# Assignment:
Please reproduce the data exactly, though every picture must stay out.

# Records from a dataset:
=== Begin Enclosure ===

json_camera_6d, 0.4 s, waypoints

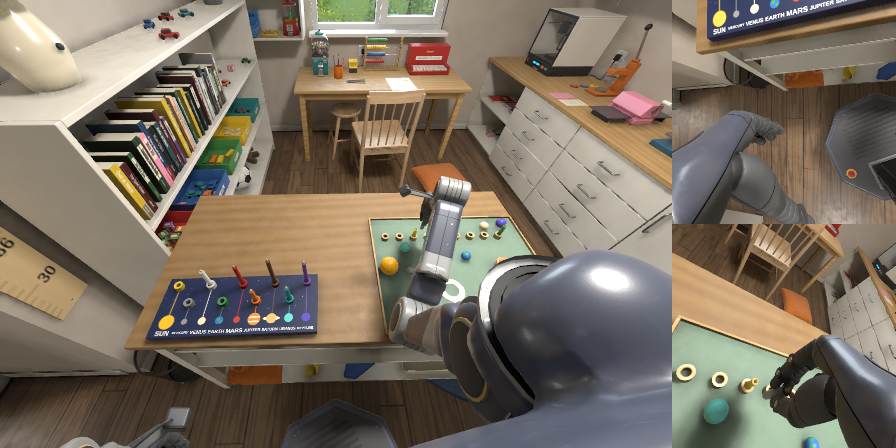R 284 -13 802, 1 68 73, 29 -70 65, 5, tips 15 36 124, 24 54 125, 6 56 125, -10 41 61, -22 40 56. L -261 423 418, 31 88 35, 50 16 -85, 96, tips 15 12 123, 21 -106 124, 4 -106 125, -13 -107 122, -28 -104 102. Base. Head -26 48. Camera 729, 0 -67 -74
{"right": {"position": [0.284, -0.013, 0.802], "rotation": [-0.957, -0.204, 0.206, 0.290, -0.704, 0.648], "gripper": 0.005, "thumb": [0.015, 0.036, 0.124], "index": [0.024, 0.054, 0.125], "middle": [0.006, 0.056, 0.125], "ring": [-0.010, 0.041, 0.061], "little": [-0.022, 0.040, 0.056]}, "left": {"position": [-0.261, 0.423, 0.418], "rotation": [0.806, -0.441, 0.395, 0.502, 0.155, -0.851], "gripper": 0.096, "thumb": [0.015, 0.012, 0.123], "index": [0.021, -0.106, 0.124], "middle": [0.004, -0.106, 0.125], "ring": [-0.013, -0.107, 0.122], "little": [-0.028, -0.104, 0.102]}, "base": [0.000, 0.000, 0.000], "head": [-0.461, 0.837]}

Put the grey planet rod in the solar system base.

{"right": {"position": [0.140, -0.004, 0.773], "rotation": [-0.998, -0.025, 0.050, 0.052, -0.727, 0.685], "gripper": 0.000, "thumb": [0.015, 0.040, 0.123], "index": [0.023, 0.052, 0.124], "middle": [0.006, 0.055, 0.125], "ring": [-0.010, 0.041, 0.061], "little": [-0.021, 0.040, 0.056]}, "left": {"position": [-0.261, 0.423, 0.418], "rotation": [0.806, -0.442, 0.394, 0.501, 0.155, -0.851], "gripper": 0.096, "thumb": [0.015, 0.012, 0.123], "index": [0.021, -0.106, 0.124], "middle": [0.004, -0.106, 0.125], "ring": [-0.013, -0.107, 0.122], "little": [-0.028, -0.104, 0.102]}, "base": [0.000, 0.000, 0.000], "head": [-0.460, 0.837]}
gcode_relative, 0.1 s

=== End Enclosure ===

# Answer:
json_camera_6d, 0.4 s, waypoints

R 284 -13 802, 1 68 73, 29 -70 65, 5, tips 15 36 124, 24 54 125, 6 56 125, -10 41 61, -22 40 56. L -261 423 418, 31 88 35, 50 16 -85, 96, tips 15 12 123, 21 -106 124, 4 -106 125, -13 -107 122, -28 -104 102. Base. Head -26 48. Camera 729, 0 -67 -74
{"right": {"position": [0.284, -0.013, 0.802], "rotation": [-0.957, -0.204, 0.206, 0.290, -0.704, 0.648], "gripper": 0.005, "thumb": [0.015, 0.036, 0.124], "index": [0.024, 0.054, 0.125], "middle": [0.006, 0.056, 0.125], "ring": [-0.010, 0.041, 0.061], "little": [-0.022, 0.040, 0.056]}, "left": {"position": [-0.261, 0.423, 0.418], "rotation": [0.806, -0.441, 0.395, 0.502, 0.155, -0.851], "gripper": 0.096, "thumb": [0.015, 0.012, 0.123], "index": [0.021, -0.106, 0.124], "middle": [0.004, -0.106, 0.125], "ring": [-0.013, -0.107, 0.122], "little": [-0.028, -0.104, 0.102]}, "base": [0.000, 0.000, 0.000], "head": [-0.461, 0.837]}

Put the grey planet rod in the solar system base.

{"right": {"position": [0.140, -0.004, 0.773], "rotation": [-0.998, -0.025, 0.050, 0.052, -0.727, 0.685], "gripper": 0.000, "thumb": [0.015, 0.040, 0.123], "index": [0.023, 0.052, 0.124], "middle": [0.006, 0.055, 0.125], "ring": [-0.010, 0.041, 0.061], "little": [-0.021, 0.040, 0.056]}, "left": {"position": [-0.261, 0.423, 0.418], "rotation": [0.806, -0.442, 0.394, 0.501, 0.155, -0.851], "gripper": 0.096, "thumb": [0.015, 0.012, 0.123], "index": [0.021, -0.106, 0.124], "middle": [0.004, -0.106, 0.125], "ring": [-0.013, -0.107, 0.122], "little": [-0.028, -0.104, 0.102]}, "base": [0.000, 0.000, 0.000], "head": [-0.460, 0.837]}
gcode_relative, 0.1 s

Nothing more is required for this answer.